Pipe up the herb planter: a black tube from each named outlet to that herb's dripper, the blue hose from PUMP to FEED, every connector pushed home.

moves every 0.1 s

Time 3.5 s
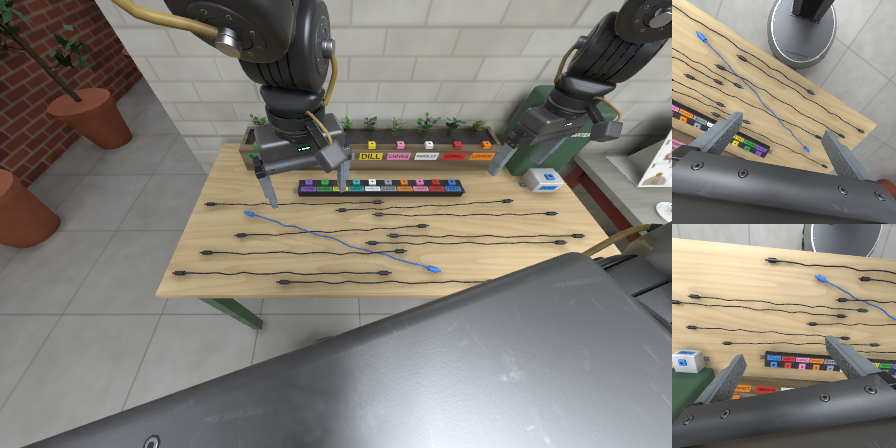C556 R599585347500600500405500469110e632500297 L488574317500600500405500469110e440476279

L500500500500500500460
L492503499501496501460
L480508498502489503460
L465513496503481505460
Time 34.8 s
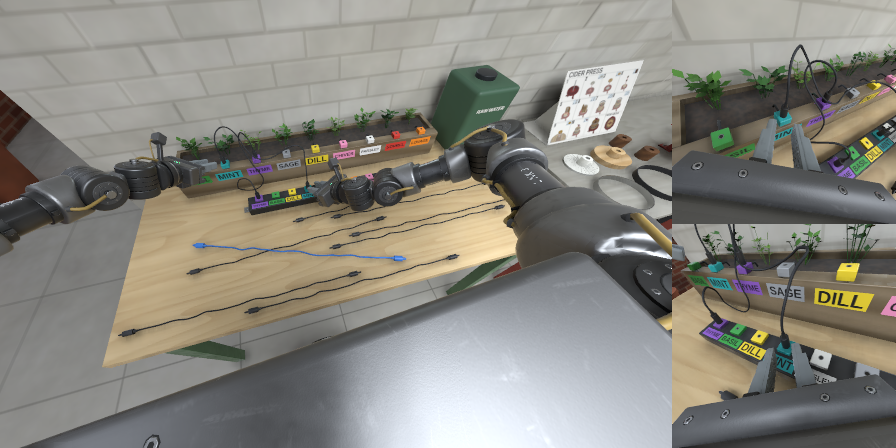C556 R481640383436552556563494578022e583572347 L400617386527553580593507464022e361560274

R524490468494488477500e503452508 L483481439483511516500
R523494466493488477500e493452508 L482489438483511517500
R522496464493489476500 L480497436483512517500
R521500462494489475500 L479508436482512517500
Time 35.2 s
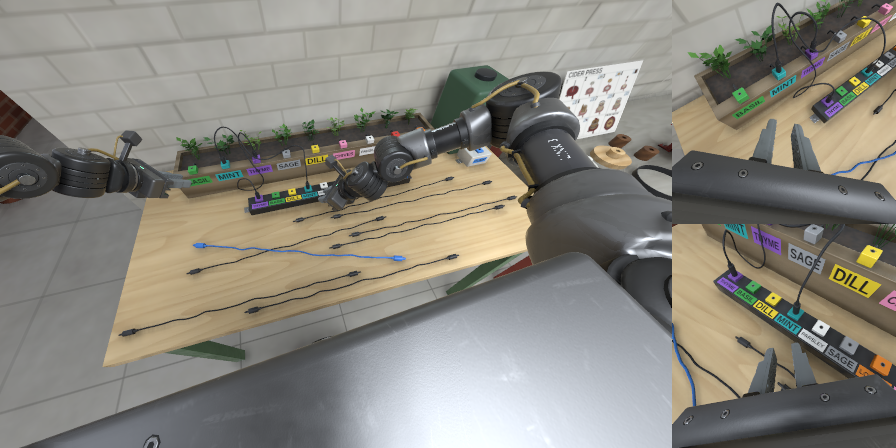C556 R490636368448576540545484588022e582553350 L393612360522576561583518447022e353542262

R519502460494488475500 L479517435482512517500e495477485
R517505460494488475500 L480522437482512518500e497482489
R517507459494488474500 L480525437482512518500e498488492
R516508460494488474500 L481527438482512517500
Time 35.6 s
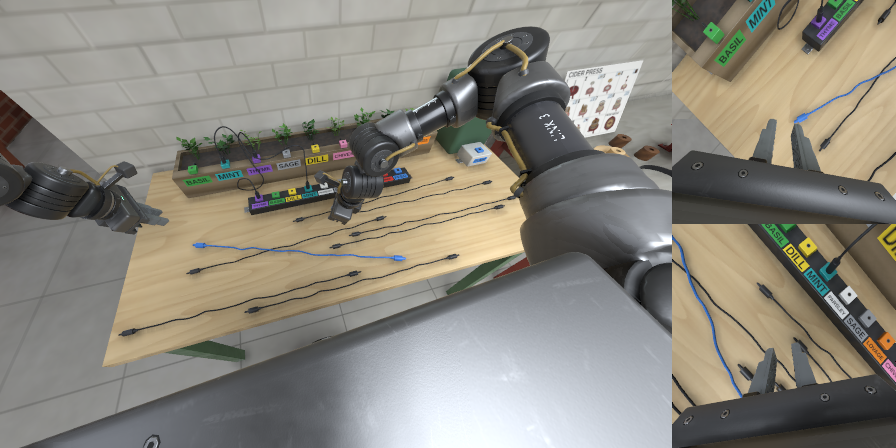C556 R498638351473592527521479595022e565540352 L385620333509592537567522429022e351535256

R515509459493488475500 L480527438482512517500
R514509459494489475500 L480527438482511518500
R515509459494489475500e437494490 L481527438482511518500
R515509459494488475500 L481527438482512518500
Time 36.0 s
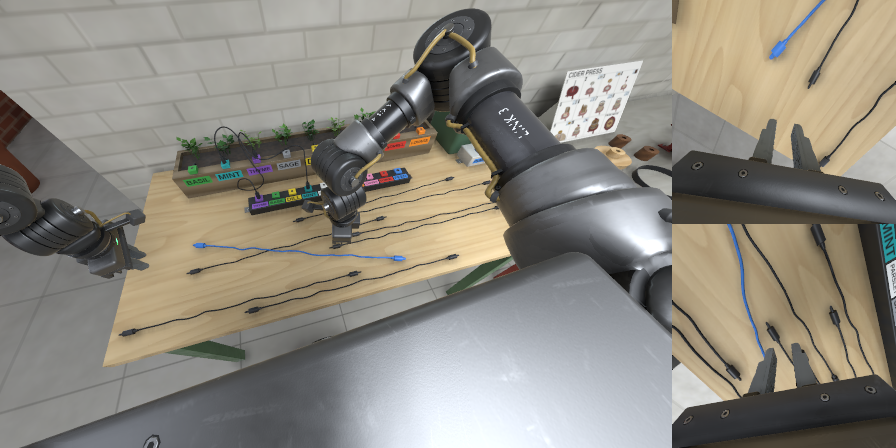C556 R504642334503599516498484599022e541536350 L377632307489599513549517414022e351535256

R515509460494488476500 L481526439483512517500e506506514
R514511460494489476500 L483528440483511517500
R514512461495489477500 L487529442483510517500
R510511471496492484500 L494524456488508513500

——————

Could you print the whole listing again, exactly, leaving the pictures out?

Pipe up the herb planter: a black tube from each named outlet to that herb's dripper, the blue hose from PUMP to FEED, every connector pushed home.

moves every 0.1 s

Time 3.5 s
C556 R599585347500600500405500469110e632500297 L488574317500600500405500469110e440476279

L500500500500500500460
L492503499501496501460
L480508498502489503460
L465513496503481505460
Time 34.8 s
C556 R481640383436552556563494578022e583572347 L400617386527553580593507464022e361560274

R524490468494488477500e503452508 L483481439483511516500
R523494466493488477500e493452508 L482489438483511517500
R522496464493489476500 L480497436483512517500
R521500462494489475500 L479508436482512517500
Time 35.2 s
C556 R490636368448576540545484588022e582553350 L393612360522576561583518447022e353542262

R519502460494488475500 L479517435482512517500e495477485
R517505460494488475500 L480522437482512518500e497482489
R517507459494488474500 L480525437482512518500e498488492
R516508460494488474500 L481527438482512517500
Time 35.6 s
C556 R498638351473592527521479595022e565540352 L385620333509592537567522429022e351535256

R515509459493488475500 L480527438482512517500
R514509459494489475500 L480527438482511518500
R515509459494489475500e437494490 L481527438482511518500
R515509459494488475500 L481527438482512518500
Time 36.0 s
C556 R504642334503599516498484599022e541536350 L377632307489599513549517414022e351535256

R515509460494488476500 L481526439483512517500e506506514
R514511460494489476500 L483528440483511517500
R514512461495489477500 L487529442483510517500
R510511471496492484500 L494524456488508513500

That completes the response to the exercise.